Broken fingers usually cause immediate pain after trauma and sometimes deformity at a joint (commonly a dislocation) or through the bone as a fracture. If there is no deformity, a sharp pain is usually felt very specifically at the injury site. Bending the finger is often very painful but in some cases it can be moved and has only dull pain. Depending on their stability, some fractures may hurt more than others. Usually within the 5-10 minutes, swelling and bruising of the finger will occur and the finger will become stiff to move. If the fracture is severe, bruising from released blood may be seen immediately. Finally, if the swelling is excessive, numbness of the finger may occur because the nerves in the fingers are compressed. In all cases an x-ray is advised and sometimes an MRI. Occasionally surgery may be required and K-wires or pins and plates may be needed to re-align a bad fracture.

A Chartered Physiotherapist will firstly advise you what to do while you are in a splint or a cast to prevent further complications such as stiffness and muscle wasting.

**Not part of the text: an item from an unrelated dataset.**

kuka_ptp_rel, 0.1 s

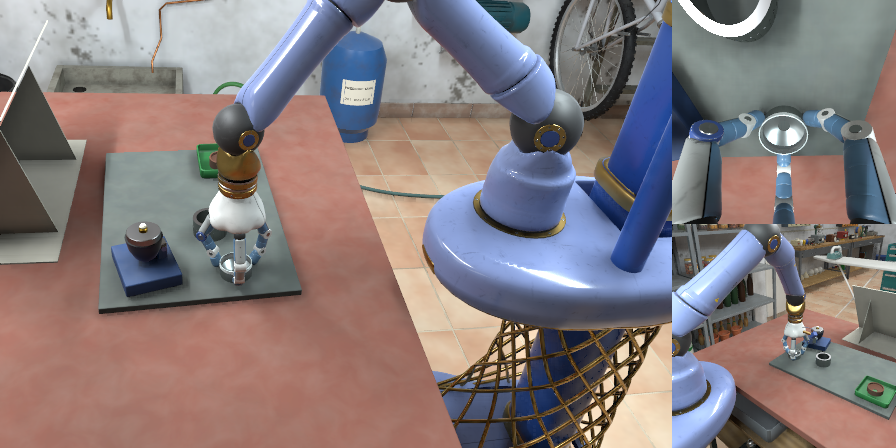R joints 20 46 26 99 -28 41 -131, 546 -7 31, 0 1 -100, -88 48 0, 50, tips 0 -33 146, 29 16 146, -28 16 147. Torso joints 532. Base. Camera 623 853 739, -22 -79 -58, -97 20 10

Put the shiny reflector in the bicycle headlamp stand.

When the plaster/splint is removed rehab begins with the physio as the injured finger will be stiff and the hand will be weak from lack of use. Joint mobilisation, stretching and strengthening programmes, scar tissue management are all used to reduce any swelling, regain full muscle power and joint movement and bring back full function to the hand. Time to full recovery varies depending on the site and severity of the fracture but a Physiotherapist will give you a good estimate on your first day.

Most simple fractures heal with few long term problems, but complications can occur if they are nor rehabilitated properly; such as permanent stiffness, malunion (healing in the wrong position) or non-union (where the fragments fail to join together). Long term risks include early arthritis after articular fractures. 

 diagnosis and proper physiotherapy management of any injury is essential to minimize further risk.